On ilimizi vuran, binlerce
insanımızın vefatına sebep olan, bir o kadar da yaralılarımızın olduğu şimdiye
kadar görülmemiş depremin üstünden sekiz gün geçti. Pazar günü itibariyle hala
sağ olarak çıkanları görüyor ve sevinç gözyaşları döküyoruz. Herkesin istisnasız;
“Mucize” dediği olaylar tecelli ediyor.
Normal zamanda susuz ve aç
duramayan insanlar bu kadar zaman nasıl aç ve susuz durabildi? Hele küçük
çocukların böyle bir afette susuz durabilmesine cevap verebilmemiz mümkün
değil. Burası sözün bittiği, ilahi takdirin konuştuğu yer. Bu zaman dilimi, bu
sıkıntının, ıstırabın dip yaptığı vakitler; “Hikmetinden sual olunmaz”

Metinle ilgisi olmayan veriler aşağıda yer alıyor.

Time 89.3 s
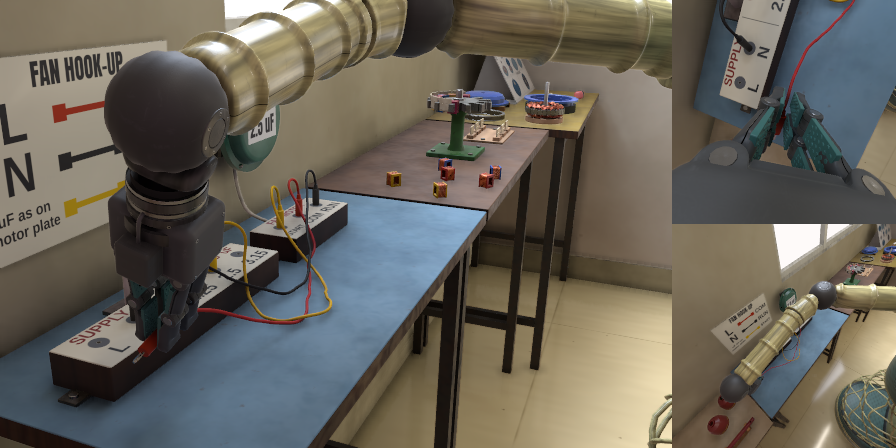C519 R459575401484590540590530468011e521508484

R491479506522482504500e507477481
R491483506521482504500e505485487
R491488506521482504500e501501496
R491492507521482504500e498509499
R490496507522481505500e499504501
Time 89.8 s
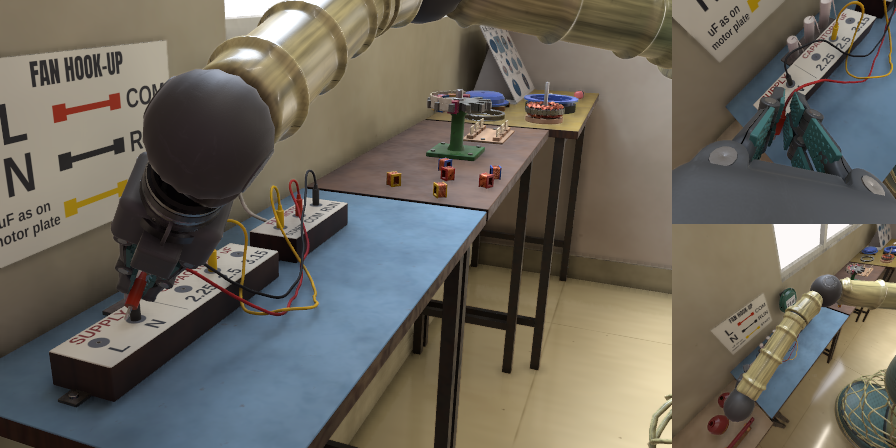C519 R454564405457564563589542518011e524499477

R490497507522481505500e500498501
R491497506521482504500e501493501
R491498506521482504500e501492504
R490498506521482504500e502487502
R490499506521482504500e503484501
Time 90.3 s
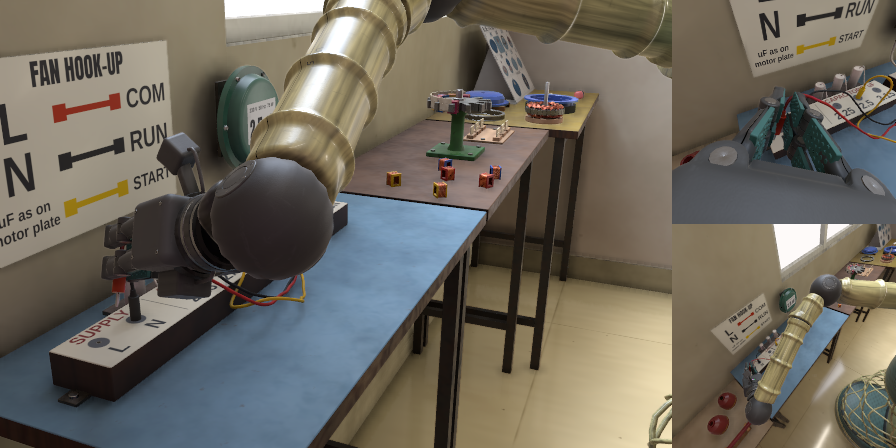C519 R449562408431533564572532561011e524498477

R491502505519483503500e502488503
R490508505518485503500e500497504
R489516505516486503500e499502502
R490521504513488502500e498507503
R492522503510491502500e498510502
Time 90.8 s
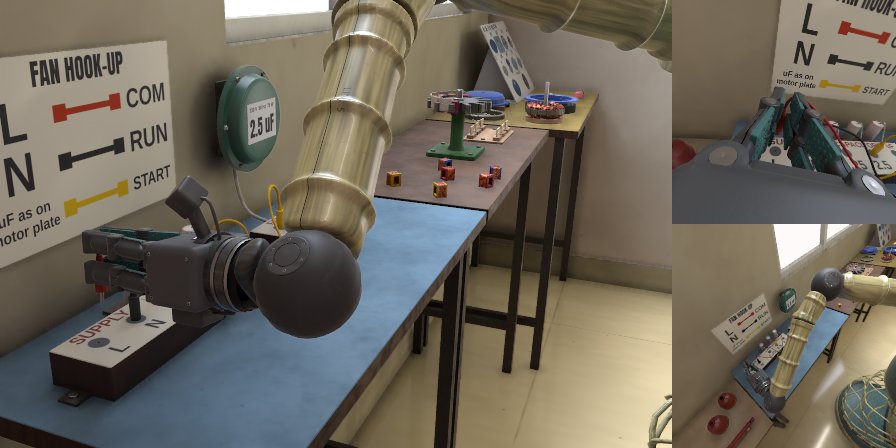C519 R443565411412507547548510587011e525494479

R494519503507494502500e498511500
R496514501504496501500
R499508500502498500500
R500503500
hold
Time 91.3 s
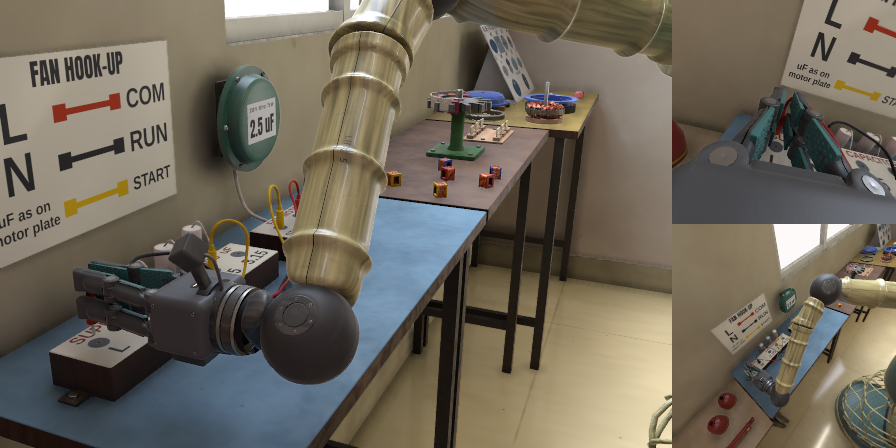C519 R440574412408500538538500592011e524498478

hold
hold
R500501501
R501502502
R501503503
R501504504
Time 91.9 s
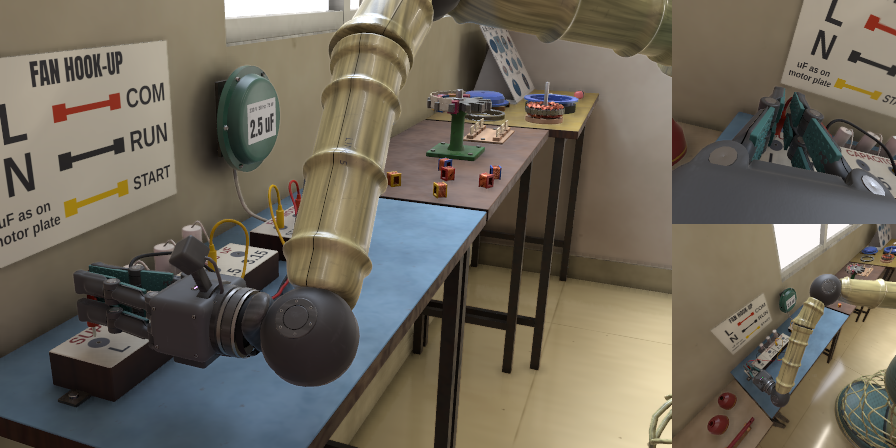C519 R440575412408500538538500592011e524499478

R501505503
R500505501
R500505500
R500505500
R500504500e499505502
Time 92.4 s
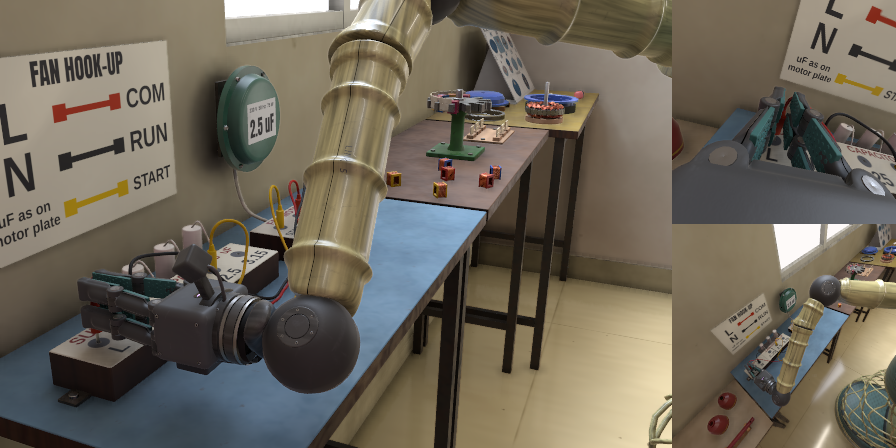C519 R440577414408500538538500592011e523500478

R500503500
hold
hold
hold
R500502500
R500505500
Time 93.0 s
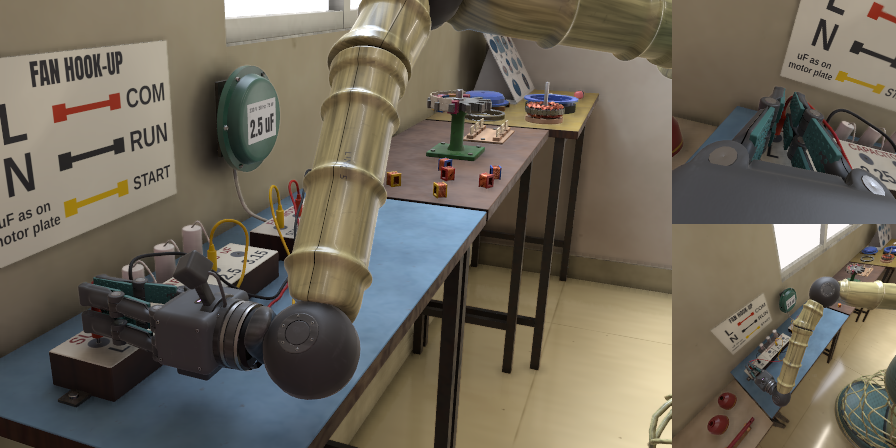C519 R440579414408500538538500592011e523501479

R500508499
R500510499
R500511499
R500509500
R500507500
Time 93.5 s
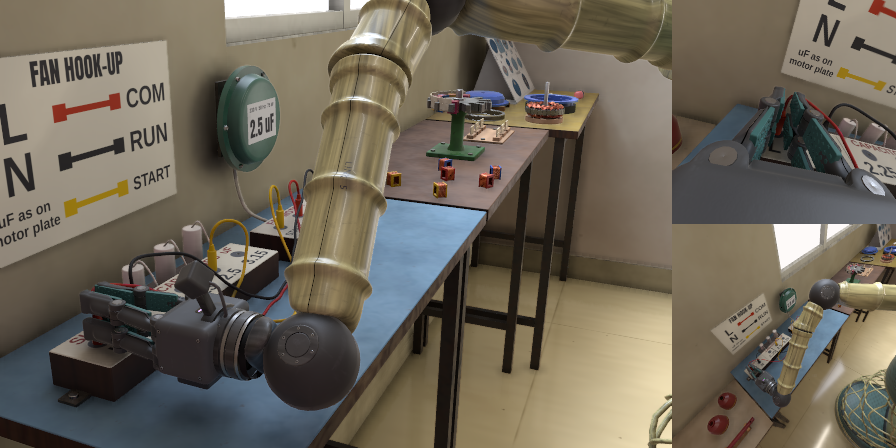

dediğimiz, demek zorunda kaldığımız zamanlar.
Bakıyoruz iki aylık bebek elli
saat sonra enkazdan sapasağlam çıkıyor. Aslında iki saatte bir beslenmesi
gereken bebek, bu kadar saat nasıl aç durabildi? Onu kim doyurdu? Kim yedirdi
içirdi? Buna verilecek cevap: “Allah” demekten başka bir şey olabilir mi?.
5 yaşlarında bir çocuk enkazdan uykusundan uyandırılıyor. Sanki
evlerine adamlar gelmiş gibi korkuyor. Ne oluyor, neler oluyor diye etrafa
bakıyor. Bunun adı Allah’ın iradesi, kudreti, gücü değil de nedir? Bunu
Sünnetullah dışında izah edebilir misiniz? Bu yavruya depremi hissettirmeyen
kim? Bu kadar zaman enkaz altında nasıl kaldılar?
Bu karda kışda bir kız çocuğu: “Burası çok sıcak, bana su
verin!" diyor. Evet, bu çocuğu soğuktan koruyan kim? Yavrum, seni soğuktan
koruyan kim? Evet, biliyoruz ve inanıp iman ediyoruz ki yediren de içiren de,
koruyan da O’dur. Yaratan da yaşatan da, öldüren de tekrar diriltecek olan da
O’dur...
Enkazdan saatler, hatta günler sonra sekiz yaşında bir çocuk
canlı olarak çıkartılıyor. Kurtarma ekibiyle aralarında geçen konuşma bütün
yorgunlukları ve üzüntüyü o anda unutturuyor. Kurtarma ekbine:
“Bana bir damacana su verin” deyince ekip;
“o kadar çok suyu içebilecek misin?” deyince;
“Çok susadım içerim” karşılığını veriyor.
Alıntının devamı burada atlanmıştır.